Because one of the things that is crystal clear at this point is that for, and not all, and I want to be clear, we'll talk about the people who are in the opposite situation in a second, but for a lot of Trump supporters, They know all this stuff is true.
And not only do they not care, well, I should say, it's not that they not care.
It's not that they don't care. Let's get my language right, Sam. They like it.
This stuff shows that Trump fought for them in their point of view.
And they want somebody who'll do whatever it takes, even if what it takes is dishonest and fraudulent and anti-democratic.
And I was going to say, even if it stomps on all of American values to this date or anything like that. But no, that's what they want.
They want somebody who just comes in and fucking breaks things.
So for those people, Donald Trump trying to engage in a coup and keep himself in power, fine, prove it.
It's not a bad thing to them. They like that he did it. They wish he had succeeded.
And the only problem with any of this is that he failed!
A significant portion of Trump supporters feel that way.
But like I said, not all.
There was a new poll that came out this week that specifically asked Trump supporters, Would you still vote for him if he was convicted?
Would you still vote for him if he was in jail?
And big chunks would not. I think it was... I should look this up, shouldn't I?
Um, here we go. Let's get this stupid article so I can have the proper reference and tell all you guys.
It's making me sign in.
Apple News is making me sign in because of course the stupid link that was sent on our curmudgeon's corner chat by Yvonne was Apple News instead of the original.
Okay, this was an Axios article from August 3rd, 52% of Republicans won't vote for Trump if he goes to prison.
The poll was a Reuters poll that was published on Thursday.
All kinds of things are popping up here, stupid.
Anyway, it was a Reuters poll that was published on Thursday, and let's read a couple of things.
75% of Republicans believe Trump is facing politically motivated prosecutions.
66% do not find the charges that Trump committed criminal acts to overturn the results of the 2020 election believable.
So many believe it is a witch hunt. On the other hand, 45% say they would not vote for Trump if he was convicted, 52% say they wouldn't vote for him if he was in prison.
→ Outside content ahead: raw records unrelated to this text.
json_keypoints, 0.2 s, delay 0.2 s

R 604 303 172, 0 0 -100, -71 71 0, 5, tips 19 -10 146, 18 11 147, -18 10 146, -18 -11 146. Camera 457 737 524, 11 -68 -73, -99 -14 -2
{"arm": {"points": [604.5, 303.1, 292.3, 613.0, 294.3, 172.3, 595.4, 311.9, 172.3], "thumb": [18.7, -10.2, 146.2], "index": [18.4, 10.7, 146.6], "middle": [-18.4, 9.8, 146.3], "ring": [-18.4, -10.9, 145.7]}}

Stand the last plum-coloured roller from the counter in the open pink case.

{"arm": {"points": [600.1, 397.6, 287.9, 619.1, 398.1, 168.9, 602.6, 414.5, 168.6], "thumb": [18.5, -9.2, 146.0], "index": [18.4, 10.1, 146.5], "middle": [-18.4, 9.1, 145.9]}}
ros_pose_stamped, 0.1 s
Now the fact that those numbers are actually really low, you would think, you would hope that like 100% of them would dismiss it and say, well, he's a fucking criminal.
Let's vote for somebody else. I mean, in the primaries, come on, you got other Republicans, but if we're talking in the general specifically, and this poll was for November, not for the primaries, just to be absolutely clear.
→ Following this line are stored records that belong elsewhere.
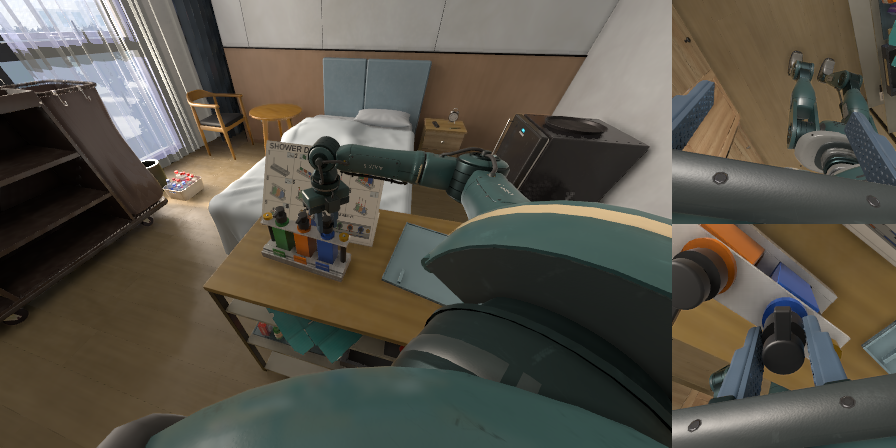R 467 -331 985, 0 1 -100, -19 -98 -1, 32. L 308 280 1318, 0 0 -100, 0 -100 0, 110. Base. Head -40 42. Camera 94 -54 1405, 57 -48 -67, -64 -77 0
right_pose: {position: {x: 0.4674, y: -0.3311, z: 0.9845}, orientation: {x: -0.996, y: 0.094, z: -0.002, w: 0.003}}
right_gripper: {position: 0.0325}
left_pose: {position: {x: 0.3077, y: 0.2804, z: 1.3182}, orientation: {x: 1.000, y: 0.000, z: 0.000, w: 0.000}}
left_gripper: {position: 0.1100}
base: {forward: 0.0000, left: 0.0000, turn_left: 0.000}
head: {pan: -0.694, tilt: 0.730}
And the dynamic there is still, okay, maybe Trump is a criminal, but the alternative is a Democrat.
And that's worse. And that's why these numbers are what they are. However.
To be clear, let's even take the lower number, the convicted number, not the jail number, because even if Trump is convicted in 2024, like I discussed briefly earlier, there's not a fucking chance in hell he'll be in jail at the end of 2024, at election time.
If 45% of Republicans don't vote for Donald Trump, Biden wins easily.
It doesn't matter if those Republicans actually vote for Biden or if they stay home.
If that many Republicans don't vote for Trump, we're talking about a Biden landslide.
Now, I am way overdue for an Election Graph's blog post update, but the bottom line is things are still a dead heat if the election was held today according to the state polling.
It's like right on the line. It could go either way.
We've said for a long time that all of this legal stuff, if anything, helps Trump with his primary race.
So far, what we're seeing there, by the way, let's look at that.
A lot of people have said every time he gets indicted, his poll numbers improve in the Republican primary.
I'm not actually seeing that. To be honest, if you look at five 38, um, averages of the Republican primary race on a national level, and we all know it's Iowa, New Hampshire, South Carolina, Nevada, blah, blah, blah.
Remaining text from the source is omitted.